China, India, the USA and Europe
Still if we consider the first three months of 2020, the country where the demand has fallen most is China, which is also the first area where the contagion has spread. China is also the largest jewelry market in the world and there the demand for gold has slipped by 65% ​​on an annual basis, the lowest level for over 13 years. Jewelers and closed shops, lockdown: it is not surprising that purchases have precipitated despite government incentives to push consumption.
Gioielleria a Shanghai
Gioielleria a Shanghai

In India too, the demand for jewelry fell, but by 41%. In this case, the sales brake was also caused by the rise in gold prices in mid-February, which led to a slowdown in demand. Then came the covid and in March the demand for jewelry fell from 60% to 80% following the lockdown.
Despite being two areas with many differences, the World Gold Council unites the United States and Europe.

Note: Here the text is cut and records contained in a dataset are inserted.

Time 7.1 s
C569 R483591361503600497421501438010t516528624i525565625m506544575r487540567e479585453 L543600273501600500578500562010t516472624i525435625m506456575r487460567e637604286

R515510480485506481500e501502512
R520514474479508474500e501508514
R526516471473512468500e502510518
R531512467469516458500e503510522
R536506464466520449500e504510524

In the US, demand has dropped by only 3.7%, but the effects of covid-19 arrived late in the States. The analysis notes, however, that online purchases have mitigated the virus effect. In Europe, where the evil virus has arrived earlier, the drop in gold consumption is double-digit. First quarter demand fell 15% to a record low of 10.8 tons. As expected, the losses were stronger in Italy, the first country hit by the epidemic (-22%), but also the United Kingdom (-20%).
For Middle East and Turkey, no surprise: jewelry sales fell 9-10%, but gold prices in Turkey reached new highs, also because metal was purchased as a safe haven asset.

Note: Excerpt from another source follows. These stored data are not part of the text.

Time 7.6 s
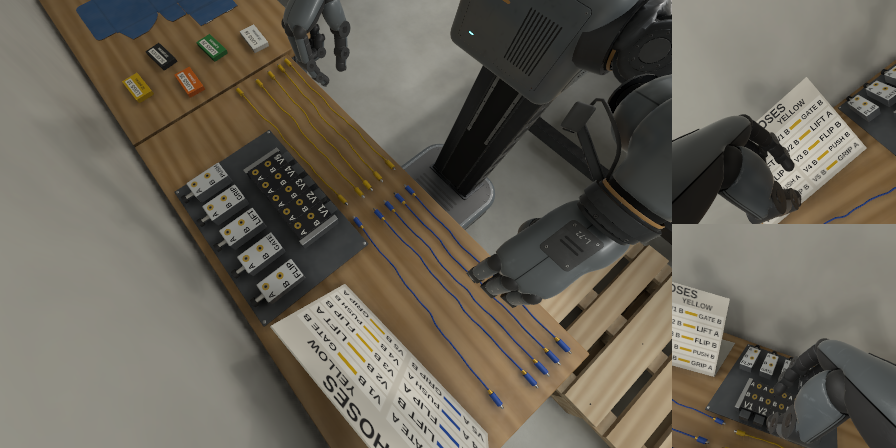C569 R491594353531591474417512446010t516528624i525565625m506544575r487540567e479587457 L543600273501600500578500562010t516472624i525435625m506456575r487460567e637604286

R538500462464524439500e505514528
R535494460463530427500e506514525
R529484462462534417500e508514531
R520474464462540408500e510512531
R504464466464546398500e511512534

Vetrina di una gioielleria
Vetrina di una gioielleria

Investments
As for investments, the demand for gold through the financial markets grew by 1%, to 1,083.8 tons. In short, the coronavirus has pushed purchases. Exchange-Traded Funds (ETFs, a type of investment fund) specialized in gold values ​​have attracted strong demand from investors, an effect that has pushed the prices in these products to a new record. Total investment in bullion and coins, on the other hand, fell by 6% year-on-year to 241.6 tons, as a 19% drop in demand for bars at 150.4 tons outstripped the increase in demand for euro coins. ‘gold.

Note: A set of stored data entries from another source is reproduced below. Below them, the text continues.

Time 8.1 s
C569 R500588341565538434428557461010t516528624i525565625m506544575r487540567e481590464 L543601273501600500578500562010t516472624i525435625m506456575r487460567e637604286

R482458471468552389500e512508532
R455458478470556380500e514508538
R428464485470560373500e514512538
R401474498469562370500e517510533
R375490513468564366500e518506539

Those who follow the financial aspect will be interested to know that central banks have continued to buy a lot of gold, even if a little less than in the first quarter of 2019: net purchases decreased by 8%. Another aspect that can affect metal prices: covid-19 also caused the interruption of the supply of gold, given that mining production fell by 3%, to a minimum of five years of 795.8 tons. A factor that could push gold further up.